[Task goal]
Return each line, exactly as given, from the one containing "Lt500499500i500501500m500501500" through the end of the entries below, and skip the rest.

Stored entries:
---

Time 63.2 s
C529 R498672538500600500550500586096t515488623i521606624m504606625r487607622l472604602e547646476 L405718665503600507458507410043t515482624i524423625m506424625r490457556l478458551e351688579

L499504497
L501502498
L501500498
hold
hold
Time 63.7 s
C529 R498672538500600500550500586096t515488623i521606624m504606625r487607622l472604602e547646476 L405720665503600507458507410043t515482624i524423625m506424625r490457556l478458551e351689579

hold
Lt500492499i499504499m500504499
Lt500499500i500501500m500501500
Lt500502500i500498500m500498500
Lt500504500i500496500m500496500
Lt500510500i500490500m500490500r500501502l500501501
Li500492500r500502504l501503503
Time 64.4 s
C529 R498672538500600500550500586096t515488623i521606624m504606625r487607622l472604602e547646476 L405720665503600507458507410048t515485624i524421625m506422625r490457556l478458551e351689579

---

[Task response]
Lt500499500i500501500m500501500
Lt500502500i500498500m500498500
Lt500504500i500496500m500496500
Lt500510500i500490500m500490500r500501502l500501501
Li500492500r500502504l501503503
Time 64.4 s
C529 R498672538500600500550500586096t515488623i521606624m504606625r487607622l472604602e547646476 L405720665503600507458507410048t515485624i524421625m506422625r490457556l478458551e351689579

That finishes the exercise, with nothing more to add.